He Made Language Do Things Nobody Knew Language Could Do

Joyce's early work was brilliant but recognizable. Dubliners was a short story collection of crystalline precision. A Portrait of the Artist as a Young Man was a coming-of-age novel that traced a consciousness becoming aware of itself. Both books could be read by a determined amateur with a cup of tea and an afternoon. Ulysses cannot be read that way. Joyce wrote each of the eighteen chapters in a different style. One chapter is a play script. One is a sequence of newspaper headlines. One is a series of questions and answers. One is a hallucinatory nightmare that shifts tenses, speakers, and reality without warning. Literary scholars at Trinity College Dublin have spent a century annotating the text and have not finished. The difficulty is not arbitrary. Joyce believed that consciousness itself is not a clean narrative but a chaotic stream of sensation, memory, association, and desire. He tried to put that stream directly on the page. The result is writing that feels, at its best, more like being inside a mind than reading about one.

Finnegans Wake Made Ulysses Look Like a Beach Read

After Ulysses, Joyce spent seventeen years writing Finnegans Wake, a book composed almost entirely of multilingual puns, portmanteau words, and sentences that appear to be in English but are simultaneously in French, Italian, German, Norwegian, and several other languages. The first sentence begins in the middle of a word. The last sentence ends in the middle of the same word. The book is a circle. Scholars of modernist literature at the University of Oxford have described Finnegans Wake as either the most ambitious literary experiment in the history of the English language or a prank that lasted seventeen years.
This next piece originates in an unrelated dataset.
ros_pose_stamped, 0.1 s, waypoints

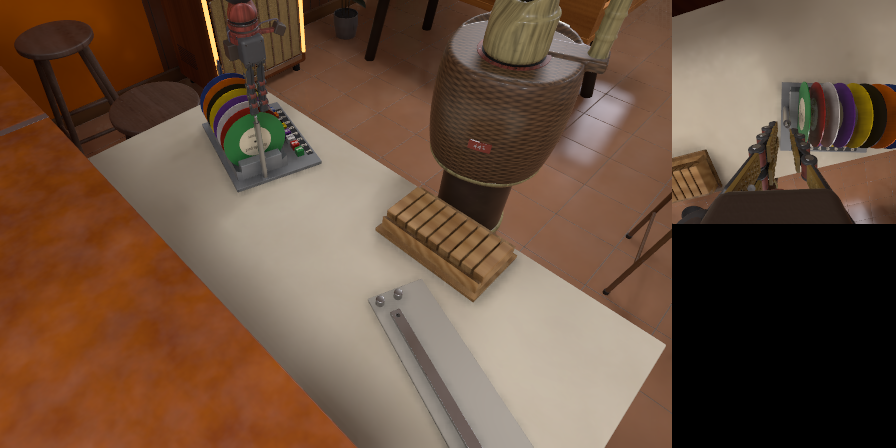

Joyce himself said that the book was designed to keep critics busy for three hundred years. He was seventy-eight years into that estimate, and the critics are still at it. Joyce went nearly blind writing these books. He dictated much of Finnegans Wake. He lived in self-imposed exile from Ireland for most of his adult life, carrying Dublin with him in his memory so precisely that he claimed a reader could reconstruct the city from his novels. Cartographers have checked. He was not far off. He died in Zurich in 1941, during a war he barely noticed. He had been too busy building Dublin inside language. The language he left behind is still being decoded, still being argued about, still doing things that nobody else has figured out how to do.